Now that statins, the cholesterol-lowering drugs, have begun to bring in a bonanza of profits for pharmaceutical companies, any new disease that can be pinned on cholesterol represents a chance to broaden the scope of profits ever more wide.

Alzheimer's disease
is now being blamed on cholesterol. Does the scientific evidence back it up? Or is it just another "cholesterol myth?"

Dr. Ravnskov and The Cholesterol Myths


Dr. Uffe Ravnskov, MD, PhD, coined the term "cholesterol myth" in his 2000 book
The Cholesterol Myths: Exposing the Fallacy That Saturated Fat and Cholesterol Cause Heart Disease.
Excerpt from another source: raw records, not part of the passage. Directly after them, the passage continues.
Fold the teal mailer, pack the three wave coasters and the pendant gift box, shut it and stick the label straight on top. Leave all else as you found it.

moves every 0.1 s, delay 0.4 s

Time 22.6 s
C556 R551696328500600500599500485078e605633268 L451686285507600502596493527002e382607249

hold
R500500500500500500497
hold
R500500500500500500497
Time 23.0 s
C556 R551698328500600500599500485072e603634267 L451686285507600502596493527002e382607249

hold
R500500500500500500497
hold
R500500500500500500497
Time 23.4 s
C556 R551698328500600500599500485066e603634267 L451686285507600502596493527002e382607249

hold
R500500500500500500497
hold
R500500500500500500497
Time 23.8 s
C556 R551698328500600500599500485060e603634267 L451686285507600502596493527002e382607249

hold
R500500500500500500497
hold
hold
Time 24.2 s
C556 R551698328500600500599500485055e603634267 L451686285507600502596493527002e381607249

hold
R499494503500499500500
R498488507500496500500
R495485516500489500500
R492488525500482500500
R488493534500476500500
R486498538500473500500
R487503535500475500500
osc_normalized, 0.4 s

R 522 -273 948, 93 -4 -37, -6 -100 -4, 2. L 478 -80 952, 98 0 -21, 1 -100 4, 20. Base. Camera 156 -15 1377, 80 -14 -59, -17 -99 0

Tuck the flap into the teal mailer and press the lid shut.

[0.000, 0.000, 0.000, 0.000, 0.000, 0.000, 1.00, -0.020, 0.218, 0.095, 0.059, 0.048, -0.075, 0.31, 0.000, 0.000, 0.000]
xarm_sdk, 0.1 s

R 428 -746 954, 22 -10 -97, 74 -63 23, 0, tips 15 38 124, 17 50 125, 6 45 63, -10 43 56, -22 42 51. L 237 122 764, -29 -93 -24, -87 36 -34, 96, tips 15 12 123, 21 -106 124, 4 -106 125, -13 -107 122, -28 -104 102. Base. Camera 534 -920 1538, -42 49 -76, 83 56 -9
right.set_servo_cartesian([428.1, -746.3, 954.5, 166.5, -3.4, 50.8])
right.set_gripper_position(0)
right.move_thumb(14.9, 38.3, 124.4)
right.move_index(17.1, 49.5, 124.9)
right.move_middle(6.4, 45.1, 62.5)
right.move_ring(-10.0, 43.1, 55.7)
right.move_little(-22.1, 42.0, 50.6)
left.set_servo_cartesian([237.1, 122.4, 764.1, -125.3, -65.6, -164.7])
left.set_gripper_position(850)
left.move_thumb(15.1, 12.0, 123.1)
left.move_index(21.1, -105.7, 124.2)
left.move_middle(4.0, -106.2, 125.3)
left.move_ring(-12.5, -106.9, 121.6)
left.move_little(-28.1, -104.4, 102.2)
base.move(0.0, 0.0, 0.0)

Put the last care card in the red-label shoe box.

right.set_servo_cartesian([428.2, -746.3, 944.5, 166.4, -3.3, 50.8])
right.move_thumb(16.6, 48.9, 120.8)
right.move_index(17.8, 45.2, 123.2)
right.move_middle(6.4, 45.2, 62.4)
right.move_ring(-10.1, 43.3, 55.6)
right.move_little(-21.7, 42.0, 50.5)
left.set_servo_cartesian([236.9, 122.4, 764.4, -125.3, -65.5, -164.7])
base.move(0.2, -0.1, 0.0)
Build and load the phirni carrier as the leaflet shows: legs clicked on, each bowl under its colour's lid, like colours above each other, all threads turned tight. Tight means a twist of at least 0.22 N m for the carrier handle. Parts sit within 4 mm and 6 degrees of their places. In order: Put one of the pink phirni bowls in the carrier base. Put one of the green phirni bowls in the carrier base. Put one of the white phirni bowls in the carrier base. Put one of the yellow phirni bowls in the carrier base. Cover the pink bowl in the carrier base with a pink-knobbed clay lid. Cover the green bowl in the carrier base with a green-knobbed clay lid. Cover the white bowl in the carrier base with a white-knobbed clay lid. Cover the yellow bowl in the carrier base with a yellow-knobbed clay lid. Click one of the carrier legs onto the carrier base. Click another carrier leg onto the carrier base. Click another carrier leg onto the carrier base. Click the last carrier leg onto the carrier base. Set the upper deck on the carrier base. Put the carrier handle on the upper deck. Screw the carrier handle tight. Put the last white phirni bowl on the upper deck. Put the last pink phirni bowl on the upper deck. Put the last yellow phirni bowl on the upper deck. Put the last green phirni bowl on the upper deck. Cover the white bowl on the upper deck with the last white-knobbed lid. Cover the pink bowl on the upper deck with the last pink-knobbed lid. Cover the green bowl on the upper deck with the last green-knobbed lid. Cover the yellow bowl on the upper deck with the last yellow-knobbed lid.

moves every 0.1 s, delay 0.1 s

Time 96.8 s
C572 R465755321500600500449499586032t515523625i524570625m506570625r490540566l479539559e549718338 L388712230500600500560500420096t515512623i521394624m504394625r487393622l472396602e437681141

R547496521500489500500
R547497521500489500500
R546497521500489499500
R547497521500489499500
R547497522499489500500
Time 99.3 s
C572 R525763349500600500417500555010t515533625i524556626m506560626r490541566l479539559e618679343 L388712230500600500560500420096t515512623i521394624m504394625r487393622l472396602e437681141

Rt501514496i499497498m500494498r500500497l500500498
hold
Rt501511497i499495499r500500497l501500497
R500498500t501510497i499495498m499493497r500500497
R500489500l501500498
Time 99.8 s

Dr. Ravnksov's website on the cholesterol myths
details his credentials and summarizes his fascinating exposure of how nine myths about saturated fat, cholesterol, and heart disease came to be established orthodoxy without solid scientific evidence to back them up.


Despite Dr. Ravnskov's credentials, his meticulous research, and iron-clad arguments, his book has been so provocative, that it was literally set on fire on national TV in Finland!

Researchers Question the Cholesterol Myths
Dr. Ravnskov's ninth cholesterol myth is that all scientists support the position that dietary saturated fat and cholesterol cause heart disease. As Dr. Ravnskov shows, there have always been dissenters within the scientific community. One can take a principled stand against the idea that cholesterol causes heart disease and be in good scientific standing and in the company of many qualified researchers.

Some of the many medical doctors and researcher who question the relationship between cholesterol and heart disease and the general negative bias against cholesterol can be found at the website of
THINCS, The International Network of Cholesterol Skeptics.